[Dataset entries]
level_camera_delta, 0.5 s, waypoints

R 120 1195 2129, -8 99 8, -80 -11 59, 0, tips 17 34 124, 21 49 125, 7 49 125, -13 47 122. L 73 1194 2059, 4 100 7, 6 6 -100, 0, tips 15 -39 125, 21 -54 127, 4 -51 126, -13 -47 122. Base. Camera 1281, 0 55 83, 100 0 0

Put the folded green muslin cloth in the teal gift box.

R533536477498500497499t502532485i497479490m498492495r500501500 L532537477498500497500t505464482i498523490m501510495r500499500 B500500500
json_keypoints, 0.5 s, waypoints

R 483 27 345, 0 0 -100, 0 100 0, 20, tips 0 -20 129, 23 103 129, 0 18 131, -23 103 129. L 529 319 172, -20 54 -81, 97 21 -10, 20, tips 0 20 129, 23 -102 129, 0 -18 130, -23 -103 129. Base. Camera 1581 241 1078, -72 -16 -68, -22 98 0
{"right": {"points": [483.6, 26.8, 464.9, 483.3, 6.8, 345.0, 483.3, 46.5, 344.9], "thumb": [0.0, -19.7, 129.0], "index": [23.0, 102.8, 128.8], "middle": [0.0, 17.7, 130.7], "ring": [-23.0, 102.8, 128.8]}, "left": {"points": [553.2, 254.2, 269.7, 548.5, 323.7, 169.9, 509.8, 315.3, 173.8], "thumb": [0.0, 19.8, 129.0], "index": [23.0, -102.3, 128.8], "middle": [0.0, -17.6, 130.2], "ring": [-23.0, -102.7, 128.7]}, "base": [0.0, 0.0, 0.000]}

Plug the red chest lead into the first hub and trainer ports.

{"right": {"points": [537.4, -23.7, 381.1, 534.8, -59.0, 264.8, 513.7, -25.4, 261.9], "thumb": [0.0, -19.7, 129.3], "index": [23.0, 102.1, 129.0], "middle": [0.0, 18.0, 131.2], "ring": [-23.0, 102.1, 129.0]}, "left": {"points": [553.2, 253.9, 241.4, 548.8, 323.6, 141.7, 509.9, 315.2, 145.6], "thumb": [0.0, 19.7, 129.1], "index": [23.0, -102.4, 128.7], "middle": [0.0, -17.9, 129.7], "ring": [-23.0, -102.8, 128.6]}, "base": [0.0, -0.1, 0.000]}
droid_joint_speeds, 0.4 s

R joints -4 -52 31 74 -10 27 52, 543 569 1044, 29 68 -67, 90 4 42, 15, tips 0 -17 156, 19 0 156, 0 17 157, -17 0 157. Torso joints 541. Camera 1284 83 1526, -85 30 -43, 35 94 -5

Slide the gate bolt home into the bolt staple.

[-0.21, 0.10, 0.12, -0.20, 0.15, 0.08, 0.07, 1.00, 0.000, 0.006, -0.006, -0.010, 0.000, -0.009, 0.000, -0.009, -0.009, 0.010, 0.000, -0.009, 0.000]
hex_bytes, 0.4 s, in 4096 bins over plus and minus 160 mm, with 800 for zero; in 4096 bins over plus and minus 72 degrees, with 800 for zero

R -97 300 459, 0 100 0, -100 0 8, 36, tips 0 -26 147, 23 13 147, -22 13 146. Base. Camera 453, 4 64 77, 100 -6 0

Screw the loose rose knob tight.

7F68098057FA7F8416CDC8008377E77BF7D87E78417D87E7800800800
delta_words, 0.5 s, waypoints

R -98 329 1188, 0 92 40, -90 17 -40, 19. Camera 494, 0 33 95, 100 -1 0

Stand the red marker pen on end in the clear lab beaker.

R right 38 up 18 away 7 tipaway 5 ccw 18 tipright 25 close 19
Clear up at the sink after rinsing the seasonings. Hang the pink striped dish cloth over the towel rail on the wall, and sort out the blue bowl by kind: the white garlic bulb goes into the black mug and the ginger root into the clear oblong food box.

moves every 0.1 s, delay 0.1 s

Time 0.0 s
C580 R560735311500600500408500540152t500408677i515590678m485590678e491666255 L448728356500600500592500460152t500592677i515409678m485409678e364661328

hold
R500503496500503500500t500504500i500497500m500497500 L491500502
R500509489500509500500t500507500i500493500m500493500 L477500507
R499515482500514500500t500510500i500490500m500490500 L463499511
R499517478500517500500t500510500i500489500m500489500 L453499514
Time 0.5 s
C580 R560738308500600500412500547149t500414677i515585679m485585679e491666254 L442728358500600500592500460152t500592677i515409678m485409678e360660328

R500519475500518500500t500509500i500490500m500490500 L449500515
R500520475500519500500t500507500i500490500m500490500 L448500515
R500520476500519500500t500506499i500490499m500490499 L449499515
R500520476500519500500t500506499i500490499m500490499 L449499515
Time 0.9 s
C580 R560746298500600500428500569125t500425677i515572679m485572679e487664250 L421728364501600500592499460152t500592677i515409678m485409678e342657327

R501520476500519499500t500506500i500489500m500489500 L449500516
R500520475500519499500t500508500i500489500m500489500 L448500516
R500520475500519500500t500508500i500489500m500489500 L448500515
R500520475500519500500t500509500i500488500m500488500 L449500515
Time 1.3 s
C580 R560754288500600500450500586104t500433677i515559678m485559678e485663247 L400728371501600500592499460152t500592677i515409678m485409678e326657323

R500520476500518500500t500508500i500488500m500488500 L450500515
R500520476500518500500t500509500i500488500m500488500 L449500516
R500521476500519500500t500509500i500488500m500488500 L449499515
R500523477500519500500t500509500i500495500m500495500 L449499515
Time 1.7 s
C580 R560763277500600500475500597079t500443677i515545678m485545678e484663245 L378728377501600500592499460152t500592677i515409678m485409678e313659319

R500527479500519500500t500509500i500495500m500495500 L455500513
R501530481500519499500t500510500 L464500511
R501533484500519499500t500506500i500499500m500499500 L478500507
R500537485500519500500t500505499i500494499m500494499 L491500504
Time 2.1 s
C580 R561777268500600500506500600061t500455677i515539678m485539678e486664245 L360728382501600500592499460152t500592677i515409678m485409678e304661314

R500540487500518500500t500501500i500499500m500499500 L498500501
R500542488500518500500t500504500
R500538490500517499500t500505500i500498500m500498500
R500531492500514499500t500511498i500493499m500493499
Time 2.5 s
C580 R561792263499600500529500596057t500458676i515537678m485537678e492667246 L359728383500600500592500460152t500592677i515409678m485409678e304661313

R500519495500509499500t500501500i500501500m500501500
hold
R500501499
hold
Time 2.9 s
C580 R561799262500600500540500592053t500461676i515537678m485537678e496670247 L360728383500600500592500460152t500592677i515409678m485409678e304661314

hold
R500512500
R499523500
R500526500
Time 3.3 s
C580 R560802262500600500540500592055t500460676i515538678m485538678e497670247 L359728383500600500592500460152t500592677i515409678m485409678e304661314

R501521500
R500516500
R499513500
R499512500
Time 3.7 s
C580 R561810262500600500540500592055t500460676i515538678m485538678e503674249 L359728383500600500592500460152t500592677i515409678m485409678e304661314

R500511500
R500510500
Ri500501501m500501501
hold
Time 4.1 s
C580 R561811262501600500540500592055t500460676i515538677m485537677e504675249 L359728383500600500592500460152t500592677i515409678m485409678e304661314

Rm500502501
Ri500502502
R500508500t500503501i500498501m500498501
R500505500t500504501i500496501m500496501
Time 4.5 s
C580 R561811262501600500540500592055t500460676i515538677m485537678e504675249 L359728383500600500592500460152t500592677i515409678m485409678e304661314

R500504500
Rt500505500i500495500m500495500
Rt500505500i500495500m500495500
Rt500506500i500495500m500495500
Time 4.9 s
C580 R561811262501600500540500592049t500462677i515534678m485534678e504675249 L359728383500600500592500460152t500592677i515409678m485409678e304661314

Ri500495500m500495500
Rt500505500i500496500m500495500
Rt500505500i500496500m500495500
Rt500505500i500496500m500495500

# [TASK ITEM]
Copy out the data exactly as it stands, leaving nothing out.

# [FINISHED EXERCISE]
level_camera_delta, 0.5 s, waypoints

R 120 1195 2129, -8 99 8, -80 -11 59, 0, tips 17 34 124, 21 49 125, 7 49 125, -13 47 122. L 73 1194 2059, 4 100 7, 6 6 -100, 0, tips 15 -39 125, 21 -54 127, 4 -51 126, -13 -47 122. Base. Camera 1281, 0 55 83, 100 0 0

Put the folded green muslin cloth in the teal gift box.

R533536477498500497499t502532485i497479490m498492495r500501500 L532537477498500497500t505464482i498523490m501510495r500499500 B500500500
json_keypoints, 0.5 s, waypoints

R 483 27 345, 0 0 -100, 0 100 0, 20, tips 0 -20 129, 23 103 129, 0 18 131, -23 103 129. L 529 319 172, -20 54 -81, 97 21 -10, 20, tips 0 20 129, 23 -102 129, 0 -18 130, -23 -103 129. Base. Camera 1581 241 1078, -72 -16 -68, -22 98 0
{"right": {"points": [483.6, 26.8, 464.9, 483.3, 6.8, 345.0, 483.3, 46.5, 344.9], "thumb": [0.0, -19.7, 129.0], "index": [23.0, 102.8, 128.8], "middle": [0.0, 17.7, 130.7], "ring": [-23.0, 102.8, 128.8]}, "left": {"points": [553.2, 254.2, 269.7, 548.5, 323.7, 169.9, 509.8, 315.3, 173.8], "thumb": [0.0, 19.8, 129.0], "index": [23.0, -102.3, 128.8], "middle": [0.0, -17.6, 130.2], "ring": [-23.0, -102.7, 128.7]}, "base": [0.0, 0.0, 0.000]}

Plug the red chest lead into the first hub and trainer ports.

{"right": {"points": [537.4, -23.7, 381.1, 534.8, -59.0, 264.8, 513.7, -25.4, 261.9], "thumb": [0.0, -19.7, 129.3], "index": [23.0, 102.1, 129.0], "middle": [0.0, 18.0, 131.2], "ring": [-23.0, 102.1, 129.0]}, "left": {"points": [553.2, 253.9, 241.4, 548.8, 323.6, 141.7, 509.9, 315.2, 145.6], "thumb": [0.0, 19.7, 129.1], "index": [23.0, -102.4, 128.7], "middle": [0.0, -17.9, 129.7], "ring": [-23.0, -102.8, 128.6]}, "base": [0.0, -0.1, 0.000]}
droid_joint_speeds, 0.4 s

R joints -4 -52 31 74 -10 27 52, 543 569 1044, 29 68 -67, 90 4 42, 15, tips 0 -17 156, 19 0 156, 0 17 157, -17 0 157. Torso joints 541. Camera 1284 83 1526, -85 30 -43, 35 94 -5

Slide the gate bolt home into the bolt staple.

[-0.21, 0.10, 0.12, -0.20, 0.15, 0.08, 0.07, 1.00, 0.000, 0.006, -0.006, -0.010, 0.000, -0.009, 0.000, -0.009, -0.009, 0.010, 0.000, -0.009, 0.000]
hex_bytes, 0.4 s, in 4096 bins over plus and minus 160 mm, with 800 for zero; in 4096 bins over plus and minus 72 degrees, with 800 for zero

R -97 300 459, 0 100 0, -100 0 8, 36, tips 0 -26 147, 23 13 147, -22 13 146. Base. Camera 453, 4 64 77, 100 -6 0

Screw the loose rose knob tight.

7F68098057FA7F8416CDC8008377E77BF7D87E78417D87E7800800800
delta_words, 0.5 s, waypoints

R -98 329 1188, 0 92 40, -90 17 -40, 19. Camera 494, 0 33 95, 100 -1 0

Stand the red marker pen on end in the clear lab beaker.

R right 38 up 18 away 7 tipaway 5 ccw 18 tipright 25 close 19
Clear up at the sink after rinsing the seasonings. Hang the pink striped dish cloth over the towel rail on the wall, and sort out the blue bowl by kind: the white garlic bulb goes into the black mug and the ginger root into the clear oblong food box.

moves every 0.1 s, delay 0.1 s

Time 0.0 s
C580 R560735311500600500408500540152t500408677i515590678m485590678e491666255 L448728356500600500592500460152t500592677i515409678m485409678e364661328

hold
R500503496500503500500t500504500i500497500m500497500 L491500502
R500509489500509500500t500507500i500493500m500493500 L477500507
R499515482500514500500t500510500i500490500m500490500 L463499511
R499517478500517500500t500510500i500489500m500489500 L453499514
Time 0.5 s
C580 R560738308500600500412500547149t500414677i515585679m485585679e491666254 L442728358500600500592500460152t500592677i515409678m485409678e360660328

R500519475500518500500t500509500i500490500m500490500 L449500515
R500520475500519500500t500507500i500490500m500490500 L448500515
R500520476500519500500t500506499i500490499m500490499 L449499515
R500520476500519500500t500506499i500490499m500490499 L449499515
Time 0.9 s
C580 R560746298500600500428500569125t500425677i515572679m485572679e487664250 L421728364501600500592499460152t500592677i515409678m485409678e342657327

R501520476500519499500t500506500i500489500m500489500 L449500516
R500520475500519499500t500508500i500489500m500489500 L448500516
R500520475500519500500t500508500i500489500m500489500 L448500515
R500520475500519500500t500509500i500488500m500488500 L449500515
Time 1.3 s
C580 R560754288500600500450500586104t500433677i515559678m485559678e485663247 L400728371501600500592499460152t500592677i515409678m485409678e326657323

R500520476500518500500t500508500i500488500m500488500 L450500515
R500520476500518500500t500509500i500488500m500488500 L449500516
R500521476500519500500t500509500i500488500m500488500 L449499515
R500523477500519500500t500509500i500495500m500495500 L449499515
Time 1.7 s
C580 R560763277500600500475500597079t500443677i515545678m485545678e484663245 L378728377501600500592499460152t500592677i515409678m485409678e313659319

R500527479500519500500t500509500i500495500m500495500 L455500513
R501530481500519499500t500510500 L464500511
R501533484500519499500t500506500i500499500m500499500 L478500507
R500537485500519500500t500505499i500494499m500494499 L491500504
Time 2.1 s
C580 R561777268500600500506500600061t500455677i515539678m485539678e486664245 L360728382501600500592499460152t500592677i515409678m485409678e304661314

R500540487500518500500t500501500i500499500m500499500 L498500501
R500542488500518500500t500504500
R500538490500517499500t500505500i500498500m500498500
R500531492500514499500t500511498i500493499m500493499
Time 2.5 s
C580 R561792263499600500529500596057t500458676i515537678m485537678e492667246 L359728383500600500592500460152t500592677i515409678m485409678e304661313

R500519495500509499500t500501500i500501500m500501500
hold
R500501499
hold
Time 2.9 s
C580 R561799262500600500540500592053t500461676i515537678m485537678e496670247 L360728383500600500592500460152t500592677i515409678m485409678e304661314

hold
R500512500
R499523500
R500526500
Time 3.3 s
C580 R560802262500600500540500592055t500460676i515538678m485538678e497670247 L359728383500600500592500460152t500592677i515409678m485409678e304661314

R501521500
R500516500
R499513500
R499512500
Time 3.7 s
C580 R561810262500600500540500592055t500460676i515538678m485538678e503674249 L359728383500600500592500460152t500592677i515409678m485409678e304661314

R500511500
R500510500
Ri500501501m500501501
hold
Time 4.1 s
C580 R561811262501600500540500592055t500460676i515538677m485537677e504675249 L359728383500600500592500460152t500592677i515409678m485409678e304661314

Rm500502501
Ri500502502
R500508500t500503501i500498501m500498501
R500505500t500504501i500496501m500496501
Time 4.5 s
C580 R561811262501600500540500592055t500460676i515538677m485537678e504675249 L359728383500600500592500460152t500592677i515409678m485409678e304661314

R500504500
Rt500505500i500495500m500495500
Rt500505500i500495500m500495500
Rt500506500i500495500m500495500
Time 4.9 s
C580 R561811262501600500540500592049t500462677i515534678m485534678e504675249 L359728383500600500592500460152t500592677i515409678m485409678e304661314

Ri500495500m500495500
Rt500505500i500496500m500495500
Rt500505500i500496500m500495500
Rt500505500i500496500m500495500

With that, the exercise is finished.